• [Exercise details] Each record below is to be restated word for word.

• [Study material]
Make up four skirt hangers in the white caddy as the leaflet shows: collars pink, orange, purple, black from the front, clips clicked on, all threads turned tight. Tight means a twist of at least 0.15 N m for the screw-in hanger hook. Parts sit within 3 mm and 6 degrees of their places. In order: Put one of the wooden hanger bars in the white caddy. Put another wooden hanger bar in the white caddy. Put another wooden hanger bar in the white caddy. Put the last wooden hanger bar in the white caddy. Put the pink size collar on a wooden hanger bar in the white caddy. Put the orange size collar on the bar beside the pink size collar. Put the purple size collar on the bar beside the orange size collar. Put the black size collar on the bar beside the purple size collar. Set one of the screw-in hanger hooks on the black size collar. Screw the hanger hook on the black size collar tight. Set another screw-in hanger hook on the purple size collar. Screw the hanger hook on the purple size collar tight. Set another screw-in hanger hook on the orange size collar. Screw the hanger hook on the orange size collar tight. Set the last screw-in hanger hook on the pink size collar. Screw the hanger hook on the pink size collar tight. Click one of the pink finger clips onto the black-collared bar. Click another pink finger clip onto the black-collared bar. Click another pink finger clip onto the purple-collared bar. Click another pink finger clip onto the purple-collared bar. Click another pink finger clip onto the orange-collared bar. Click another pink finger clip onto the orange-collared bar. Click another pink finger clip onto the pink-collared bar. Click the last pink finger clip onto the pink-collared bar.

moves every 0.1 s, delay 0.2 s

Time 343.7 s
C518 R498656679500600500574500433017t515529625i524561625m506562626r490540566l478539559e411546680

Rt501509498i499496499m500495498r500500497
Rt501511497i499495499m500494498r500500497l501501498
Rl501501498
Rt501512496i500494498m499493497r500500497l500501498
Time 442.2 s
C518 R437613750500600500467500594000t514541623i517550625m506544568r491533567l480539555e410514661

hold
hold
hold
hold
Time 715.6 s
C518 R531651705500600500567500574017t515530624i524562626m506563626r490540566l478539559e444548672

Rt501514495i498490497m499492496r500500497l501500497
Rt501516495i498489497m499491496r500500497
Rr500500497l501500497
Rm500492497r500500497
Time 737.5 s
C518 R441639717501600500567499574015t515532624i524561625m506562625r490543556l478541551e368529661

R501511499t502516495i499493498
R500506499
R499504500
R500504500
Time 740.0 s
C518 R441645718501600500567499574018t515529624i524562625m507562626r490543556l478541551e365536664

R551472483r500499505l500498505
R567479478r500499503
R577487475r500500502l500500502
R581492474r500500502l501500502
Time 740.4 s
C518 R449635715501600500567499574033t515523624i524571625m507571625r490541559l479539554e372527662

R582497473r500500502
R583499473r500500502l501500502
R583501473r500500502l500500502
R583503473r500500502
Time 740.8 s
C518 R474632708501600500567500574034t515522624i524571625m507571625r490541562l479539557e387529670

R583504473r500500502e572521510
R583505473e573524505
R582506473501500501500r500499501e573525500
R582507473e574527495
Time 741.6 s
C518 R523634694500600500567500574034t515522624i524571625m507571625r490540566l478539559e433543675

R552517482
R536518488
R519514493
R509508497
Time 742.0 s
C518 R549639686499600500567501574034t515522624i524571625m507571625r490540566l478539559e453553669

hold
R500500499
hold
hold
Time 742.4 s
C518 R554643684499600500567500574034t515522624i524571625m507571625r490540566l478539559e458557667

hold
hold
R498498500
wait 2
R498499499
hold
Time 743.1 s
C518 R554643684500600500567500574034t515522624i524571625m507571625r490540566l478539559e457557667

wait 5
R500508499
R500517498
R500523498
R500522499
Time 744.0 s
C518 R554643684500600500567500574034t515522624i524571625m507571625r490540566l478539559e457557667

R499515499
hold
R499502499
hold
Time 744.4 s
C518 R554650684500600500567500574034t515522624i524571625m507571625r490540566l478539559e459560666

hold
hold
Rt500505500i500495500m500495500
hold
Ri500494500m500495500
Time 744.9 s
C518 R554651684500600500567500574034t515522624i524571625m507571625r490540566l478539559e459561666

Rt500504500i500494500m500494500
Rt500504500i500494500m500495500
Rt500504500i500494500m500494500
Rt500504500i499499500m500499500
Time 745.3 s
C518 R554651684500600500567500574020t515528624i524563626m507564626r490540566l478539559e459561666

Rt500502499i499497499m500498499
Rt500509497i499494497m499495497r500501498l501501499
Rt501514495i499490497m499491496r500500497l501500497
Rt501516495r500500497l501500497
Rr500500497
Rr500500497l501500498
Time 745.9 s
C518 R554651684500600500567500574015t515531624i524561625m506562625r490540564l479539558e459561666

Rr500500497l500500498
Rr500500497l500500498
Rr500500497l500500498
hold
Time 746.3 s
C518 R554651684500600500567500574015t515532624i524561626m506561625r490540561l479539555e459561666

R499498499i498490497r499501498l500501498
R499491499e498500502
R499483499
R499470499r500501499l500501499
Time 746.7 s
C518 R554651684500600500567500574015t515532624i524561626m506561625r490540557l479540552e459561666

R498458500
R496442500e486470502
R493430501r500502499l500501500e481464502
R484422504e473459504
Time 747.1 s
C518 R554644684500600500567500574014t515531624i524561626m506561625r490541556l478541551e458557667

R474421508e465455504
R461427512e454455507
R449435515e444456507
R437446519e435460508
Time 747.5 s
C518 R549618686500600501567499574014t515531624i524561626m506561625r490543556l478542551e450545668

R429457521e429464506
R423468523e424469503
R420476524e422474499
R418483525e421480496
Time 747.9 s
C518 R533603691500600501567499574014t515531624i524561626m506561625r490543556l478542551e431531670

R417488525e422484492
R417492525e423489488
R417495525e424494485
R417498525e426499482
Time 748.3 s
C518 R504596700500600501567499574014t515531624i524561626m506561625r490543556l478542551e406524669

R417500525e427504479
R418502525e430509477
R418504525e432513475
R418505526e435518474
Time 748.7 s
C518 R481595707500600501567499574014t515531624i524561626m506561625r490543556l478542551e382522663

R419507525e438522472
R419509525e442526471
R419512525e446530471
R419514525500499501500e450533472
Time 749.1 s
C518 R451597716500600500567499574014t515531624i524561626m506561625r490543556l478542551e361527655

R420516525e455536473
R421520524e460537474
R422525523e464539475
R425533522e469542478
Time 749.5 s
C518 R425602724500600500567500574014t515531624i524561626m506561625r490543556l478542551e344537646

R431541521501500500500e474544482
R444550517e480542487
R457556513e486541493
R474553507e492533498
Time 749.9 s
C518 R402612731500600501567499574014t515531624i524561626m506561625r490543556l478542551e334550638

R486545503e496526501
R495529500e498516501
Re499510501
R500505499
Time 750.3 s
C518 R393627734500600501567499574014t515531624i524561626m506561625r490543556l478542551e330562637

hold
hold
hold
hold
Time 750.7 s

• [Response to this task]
Make up four skirt hangers in the white caddy as the leaflet shows: collars pink, orange, purple, black from the front, clips clicked on, all threads turned tight. Tight means a twist of at least 0.15 N m for the screw-in hanger hook. Parts sit within 3 mm and 6 degrees of their places. In order: Put one of the wooden hanger bars in the white caddy. Put another wooden hanger bar in the white caddy. Put another wooden hanger bar in the white caddy. Put the last wooden hanger bar in the white caddy. Put the pink size collar on a wooden hanger bar in the white caddy. Put the orange size collar on the bar beside the pink size collar. Put the purple size collar on the bar beside the orange size collar. Put the black size collar on the bar beside the purple size collar. Set one of the screw-in hanger hooks on the black size collar. Screw the hanger hook on the black size collar tight. Set another screw-in hanger hook on the purple size collar. Screw the hanger hook on the purple size collar tight. Set another screw-in hanger hook on the orange size collar. Screw the hanger hook on the orange size collar tight. Set the last screw-in hanger hook on the pink size collar. Screw the hanger hook on the pink size collar tight. Click one of the pink finger clips onto the black-collared bar. Click another pink finger clip onto the black-collared bar. Click another pink finger clip onto the purple-collared bar. Click another pink finger clip onto the purple-collared bar. Click another pink finger clip onto the orange-collared bar. Click another pink finger clip onto the orange-collared bar. Click another pink finger clip onto the pink-collared bar. Click the last pink finger clip onto the pink-collared bar.

moves every 0.1 s, delay 0.2 s

Time 343.7 s
C518 R498656679500600500574500433017t515529625i524561625m506562626r490540566l478539559e411546680

Rt501509498i499496499m500495498r500500497
Rt501511497i499495499m500494498r500500497l501501498
Rl501501498
Rt501512496i500494498m499493497r500500497l500501498
Time 442.2 s
C518 R437613750500600500467500594000t514541623i517550625m506544568r491533567l480539555e410514661

hold
hold
hold
hold
Time 715.6 s
C518 R531651705500600500567500574017t515530624i524562626m506563626r490540566l478539559e444548672

Rt501514495i498490497m499492496r500500497l501500497
Rt501516495i498489497m499491496r500500497
Rr500500497l501500497
Rm500492497r500500497
Time 737.5 s
C518 R441639717501600500567499574015t515532624i524561625m506562625r490543556l478541551e368529661

R501511499t502516495i499493498
R500506499
R499504500
R500504500
Time 740.0 s
C518 R441645718501600500567499574018t515529624i524562625m507562626r490543556l478541551e365536664

R551472483r500499505l500498505
R567479478r500499503
R577487475r500500502l500500502
R581492474r500500502l501500502
Time 740.4 s
C518 R449635715501600500567499574033t515523624i524571625m507571625r490541559l479539554e372527662

R582497473r500500502
R583499473r500500502l501500502
R583501473r500500502l500500502
R583503473r500500502
Time 740.8 s
C518 R474632708501600500567500574034t515522624i524571625m507571625r490541562l479539557e387529670

R583504473r500500502e572521510
R583505473e573524505
R582506473501500501500r500499501e573525500
R582507473e574527495
Time 741.6 s
C518 R523634694500600500567500574034t515522624i524571625m507571625r490540566l478539559e433543675

R552517482
R536518488
R519514493
R509508497
Time 742.0 s
C518 R549639686499600500567501574034t515522624i524571625m507571625r490540566l478539559e453553669

hold
R500500499
hold
hold
Time 742.4 s
C518 R554643684499600500567500574034t515522624i524571625m507571625r490540566l478539559e458557667

hold
hold
R498498500
wait 2
R498499499
hold
Time 743.1 s
C518 R554643684500600500567500574034t515522624i524571625m507571625r490540566l478539559e457557667

wait 5
R500508499
R500517498
R500523498
R500522499
Time 744.0 s
C518 R554643684500600500567500574034t515522624i524571625m507571625r490540566l478539559e457557667

R499515499
hold
R499502499
hold
Time 744.4 s
C518 R554650684500600500567500574034t515522624i524571625m507571625r490540566l478539559e459560666

hold
hold
Rt500505500i500495500m500495500
hold
Ri500494500m500495500
Time 744.9 s
C518 R554651684500600500567500574034t515522624i524571625m507571625r490540566l478539559e459561666

Rt500504500i500494500m500494500
Rt500504500i500494500m500495500
Rt500504500i500494500m500494500
Rt500504500i499499500m500499500
Time 745.3 s
C518 R554651684500600500567500574020t515528624i524563626m507564626r490540566l478539559e459561666

Rt500502499i499497499m500498499
Rt500509497i499494497m499495497r500501498l501501499
Rt501514495i499490497m499491496r500500497l501500497
Rt501516495r500500497l501500497
Rr500500497
Rr500500497l501500498
Time 745.9 s
C518 R554651684500600500567500574015t515531624i524561625m506562625r490540564l479539558e459561666

Rr500500497l500500498
Rr500500497l500500498
Rr500500497l500500498
hold
Time 746.3 s
C518 R554651684500600500567500574015t515532624i524561626m506561625r490540561l479539555e459561666

R499498499i498490497r499501498l500501498
R499491499e498500502
R499483499
R499470499r500501499l500501499
Time 746.7 s
C518 R554651684500600500567500574015t515532624i524561626m506561625r490540557l479540552e459561666

R498458500
R496442500e486470502
R493430501r500502499l500501500e481464502
R484422504e473459504
Time 747.1 s
C518 R554644684500600500567500574014t515531624i524561626m506561625r490541556l478541551e458557667

R474421508e465455504
R461427512e454455507
R449435515e444456507
R437446519e435460508
Time 747.5 s
C518 R549618686500600501567499574014t515531624i524561626m506561625r490543556l478542551e450545668

R429457521e429464506
R423468523e424469503
R420476524e422474499
R418483525e421480496
Time 747.9 s
C518 R533603691500600501567499574014t515531624i524561626m506561625r490543556l478542551e431531670

R417488525e422484492
R417492525e423489488
R417495525e424494485
R417498525e426499482
Time 748.3 s
C518 R504596700500600501567499574014t515531624i524561626m506561625r490543556l478542551e406524669

R417500525e427504479
R418502525e430509477
R418504525e432513475
R418505526e435518474
Time 748.7 s
C518 R481595707500600501567499574014t515531624i524561626m506561625r490543556l478542551e382522663

R419507525e438522472
R419509525e442526471
R419512525e446530471
R419514525500499501500e450533472
Time 749.1 s
C518 R451597716500600500567499574014t515531624i524561626m506561625r490543556l478542551e361527655

R420516525e455536473
R421520524e460537474
R422525523e464539475
R425533522e469542478
Time 749.5 s
C518 R425602724500600500567500574014t515531624i524561626m506561625r490543556l478542551e344537646

R431541521501500500500e474544482
R444550517e480542487
R457556513e486541493
R474553507e492533498
Time 749.9 s
C518 R402612731500600501567499574014t515531624i524561626m506561625r490543556l478542551e334550638

R486545503e496526501
R495529500e498516501
Re499510501
R500505499
Time 750.3 s
C518 R393627734500600501567499574014t515531624i524561626m506561625r490543556l478542551e330562637

hold
hold
hold
hold
Time 750.7 s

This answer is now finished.